Short Term Trading Techniques Should Be Easy To Understand
Good day traders, a few days ago, I went over basic short term trading techniques that demonstrated how the length of a moving average or the length of a breakout moving average, changes the odds drastically.
For those who of you who did not read the first part of this series, you can read the full report and watch the video here.
In a nutshell I demonstrated the 20 day moving average, the 40 day moving average, the 60 day moving average, the 80 day moving average and the 100 day moving average. As I increased the length of the moving average, the odds of trades becoming winners increased as well.

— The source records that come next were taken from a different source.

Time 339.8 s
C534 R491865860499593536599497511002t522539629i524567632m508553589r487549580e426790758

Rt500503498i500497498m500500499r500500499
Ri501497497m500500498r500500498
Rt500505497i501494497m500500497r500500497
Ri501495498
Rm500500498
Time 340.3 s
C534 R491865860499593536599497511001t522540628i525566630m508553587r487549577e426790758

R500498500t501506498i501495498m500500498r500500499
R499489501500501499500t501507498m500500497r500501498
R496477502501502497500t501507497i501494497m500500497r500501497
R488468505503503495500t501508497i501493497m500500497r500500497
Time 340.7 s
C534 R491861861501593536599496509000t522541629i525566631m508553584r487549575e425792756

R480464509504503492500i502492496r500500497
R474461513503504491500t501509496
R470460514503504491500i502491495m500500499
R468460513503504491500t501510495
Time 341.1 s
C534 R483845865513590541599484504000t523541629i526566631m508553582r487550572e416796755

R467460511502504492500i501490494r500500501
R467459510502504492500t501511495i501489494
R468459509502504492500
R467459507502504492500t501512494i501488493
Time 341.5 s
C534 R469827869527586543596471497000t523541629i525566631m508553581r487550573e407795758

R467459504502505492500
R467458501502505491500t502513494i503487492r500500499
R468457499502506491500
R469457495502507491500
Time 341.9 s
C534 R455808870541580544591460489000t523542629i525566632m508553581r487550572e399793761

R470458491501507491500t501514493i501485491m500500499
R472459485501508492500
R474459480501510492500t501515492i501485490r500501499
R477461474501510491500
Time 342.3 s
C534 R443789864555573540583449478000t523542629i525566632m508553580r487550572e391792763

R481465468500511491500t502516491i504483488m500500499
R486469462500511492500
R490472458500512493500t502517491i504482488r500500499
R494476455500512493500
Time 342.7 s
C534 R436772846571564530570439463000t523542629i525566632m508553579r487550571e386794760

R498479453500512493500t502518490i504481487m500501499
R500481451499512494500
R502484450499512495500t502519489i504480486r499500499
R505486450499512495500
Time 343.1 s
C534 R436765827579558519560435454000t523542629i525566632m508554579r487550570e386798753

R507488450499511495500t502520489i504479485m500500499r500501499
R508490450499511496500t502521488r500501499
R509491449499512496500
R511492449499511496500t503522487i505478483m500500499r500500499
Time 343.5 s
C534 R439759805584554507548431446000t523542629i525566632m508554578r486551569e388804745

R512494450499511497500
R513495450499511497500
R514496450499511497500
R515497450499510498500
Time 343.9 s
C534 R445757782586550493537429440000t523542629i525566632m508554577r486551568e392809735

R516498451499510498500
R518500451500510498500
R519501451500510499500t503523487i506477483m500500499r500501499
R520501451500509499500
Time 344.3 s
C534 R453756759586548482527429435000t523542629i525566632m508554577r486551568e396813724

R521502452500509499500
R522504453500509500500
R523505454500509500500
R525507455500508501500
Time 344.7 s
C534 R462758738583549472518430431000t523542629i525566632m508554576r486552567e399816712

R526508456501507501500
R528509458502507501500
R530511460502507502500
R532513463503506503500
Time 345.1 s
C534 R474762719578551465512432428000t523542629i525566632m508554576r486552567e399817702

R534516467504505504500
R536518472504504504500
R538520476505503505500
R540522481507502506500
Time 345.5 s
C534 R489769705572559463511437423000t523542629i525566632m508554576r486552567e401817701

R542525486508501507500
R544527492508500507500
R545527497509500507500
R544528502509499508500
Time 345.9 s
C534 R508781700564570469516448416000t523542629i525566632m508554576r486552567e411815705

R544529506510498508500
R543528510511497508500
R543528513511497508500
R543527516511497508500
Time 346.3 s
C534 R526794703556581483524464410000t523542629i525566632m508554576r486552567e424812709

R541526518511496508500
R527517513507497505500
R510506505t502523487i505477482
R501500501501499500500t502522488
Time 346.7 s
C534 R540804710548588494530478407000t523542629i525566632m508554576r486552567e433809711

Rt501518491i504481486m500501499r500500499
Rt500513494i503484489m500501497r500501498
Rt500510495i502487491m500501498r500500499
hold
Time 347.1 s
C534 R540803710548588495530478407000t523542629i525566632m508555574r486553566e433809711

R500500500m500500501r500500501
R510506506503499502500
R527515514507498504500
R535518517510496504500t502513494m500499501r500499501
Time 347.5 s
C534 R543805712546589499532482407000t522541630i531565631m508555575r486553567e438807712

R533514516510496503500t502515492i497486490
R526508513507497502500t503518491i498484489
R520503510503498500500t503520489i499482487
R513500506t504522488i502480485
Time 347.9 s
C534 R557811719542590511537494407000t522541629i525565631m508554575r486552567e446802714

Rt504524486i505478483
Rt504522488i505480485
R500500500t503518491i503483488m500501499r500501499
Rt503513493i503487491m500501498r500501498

The best result was achieved using a 90 day simple moving average. The worst results were achieved using the 20 day moving average. Anything after 90 days caused the method to decrease the percentage of profitability.
If A Strategy Has Terrible Winning Ratio, Consider Reversing It
While testing the different length of moving average, we discovered that 20 day breakouts tend to be accurate only 29.7% percent of the time. This is not very promising. However, if we reverse this technique we will end up with an entry method that is 70.3% accurate. Imagine trading short term trading techniques with over 70% accuracy. Today, I will show you how we can take an entry method that produces awful percentage of profitability and reverse it to produce profitability above 70 percent.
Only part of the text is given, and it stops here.